- Episode no.: Season 1 Episode 14
- Directed by: Tina Pakravan
- Written by: Tina Pakravan
- Original release date: May 16, 2025
- Running time: 49 minutes

Episode chronology
| ← Previous "New Year" | Next → "A Three-Person Date" |

= Injured Face (Tasian) =

2025 episode of Tasian

"Injured Face" is the fourteenth episode of the Iranian historical drama series Tasian. Written and directed by Tina Pakravan and produced by Ali Asadzadeh, the episode premiered on the Filimo streaming platform on May 16, 2025. It centers on the aftermath of Jamshid Nejat's accident, an event that forces both Amir Yousefinia's family and the Nejat family to confront an unexpected crisis while further complicating Amir and Shirin's relationship.

==Plot==
Following Amir's decision in the previous episode, the lives of both the Nejat and Yousefinia families are disrupted when Jamshid Nejat is seriously injured in an accident. As concern over his condition spreads, family members are drawn into a new crisis that reshapes existing relationships and priorities.

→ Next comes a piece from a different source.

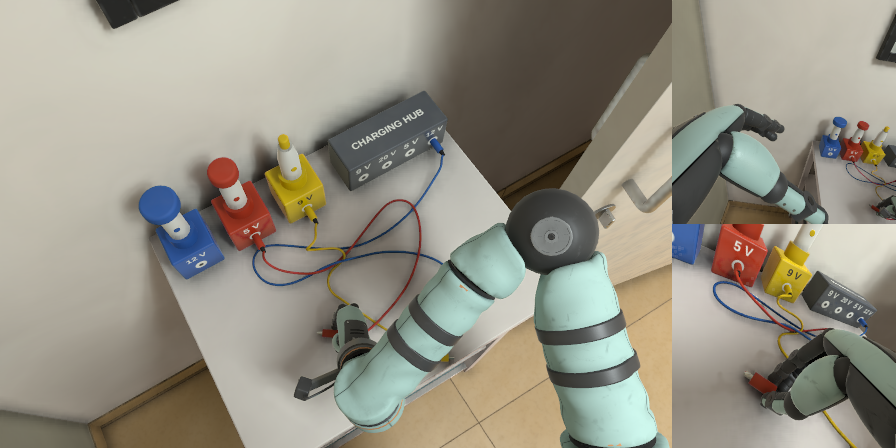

While Jamshid's recovery becomes the family's immediate concern, Amir and Shirin struggle to maintain contact amid the uncertainty created by the accident. Their personal feelings are increasingly overshadowed by family obligations, leaving both of them uncertain about the future of their relationship. The emotional consequences of the incident also affect those closest to the Nejat family, deepening existing tensions and creating new divisions.

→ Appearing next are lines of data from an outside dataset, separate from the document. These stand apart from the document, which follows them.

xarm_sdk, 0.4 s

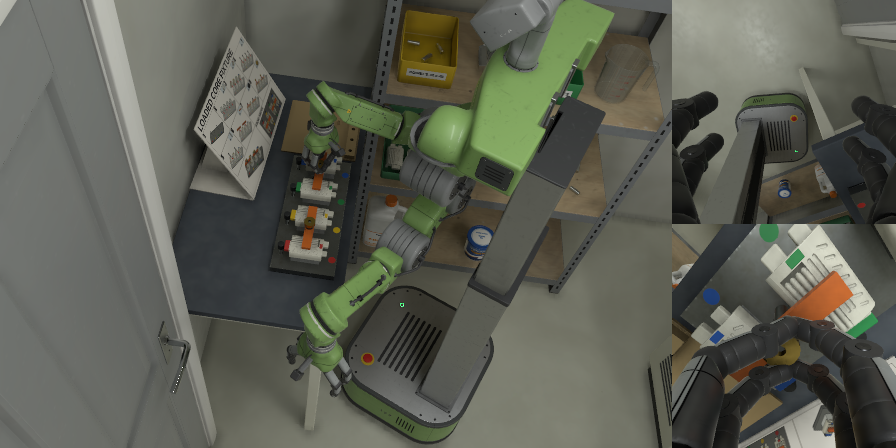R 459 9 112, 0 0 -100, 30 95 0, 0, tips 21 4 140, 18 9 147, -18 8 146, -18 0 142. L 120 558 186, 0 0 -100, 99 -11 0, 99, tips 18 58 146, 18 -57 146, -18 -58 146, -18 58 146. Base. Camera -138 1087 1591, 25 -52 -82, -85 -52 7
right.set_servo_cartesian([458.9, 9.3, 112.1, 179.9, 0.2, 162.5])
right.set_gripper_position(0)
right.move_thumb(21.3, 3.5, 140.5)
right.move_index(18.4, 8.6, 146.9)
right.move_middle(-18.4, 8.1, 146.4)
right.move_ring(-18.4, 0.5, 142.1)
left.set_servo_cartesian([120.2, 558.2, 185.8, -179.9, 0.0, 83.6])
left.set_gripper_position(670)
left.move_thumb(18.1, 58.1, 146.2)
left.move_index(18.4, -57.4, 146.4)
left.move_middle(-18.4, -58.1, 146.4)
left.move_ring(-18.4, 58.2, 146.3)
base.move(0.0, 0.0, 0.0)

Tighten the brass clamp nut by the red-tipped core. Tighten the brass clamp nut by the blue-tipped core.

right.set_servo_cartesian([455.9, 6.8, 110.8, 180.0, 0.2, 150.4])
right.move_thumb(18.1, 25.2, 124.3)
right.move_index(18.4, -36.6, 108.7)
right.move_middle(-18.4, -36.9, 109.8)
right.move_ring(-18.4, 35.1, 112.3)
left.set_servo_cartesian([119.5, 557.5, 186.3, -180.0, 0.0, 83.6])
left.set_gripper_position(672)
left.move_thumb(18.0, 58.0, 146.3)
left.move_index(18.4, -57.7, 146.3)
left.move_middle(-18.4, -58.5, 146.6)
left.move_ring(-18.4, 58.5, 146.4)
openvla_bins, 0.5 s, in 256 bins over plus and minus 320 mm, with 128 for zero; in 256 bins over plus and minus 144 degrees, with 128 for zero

As the episode progresses, the accident proves to be more than an isolated event, becoming a catalyst for further conflict between the two families. The developments lay the groundwork for the choices and confrontations that follow in "A Three-Person Date".

==Production==
The episode was written and directed by Tina Pakravan and produced by Ali Asadzadeh. As with the rest of the series, it was filmed as part of Tasian, a historical romance set in Tehran during the late 1970s, with the personal lives of its characters unfolding against the social and political climate preceding the Iranian Revolution.

==Release==
"Injured Face" premiered on Filimo on May 16, 2025, as the fourteenth episode of the first season of Tasian. According to official episode listings, it was released as part of the series' weekly Friday schedule and has a runtime of approximately 49 minutes.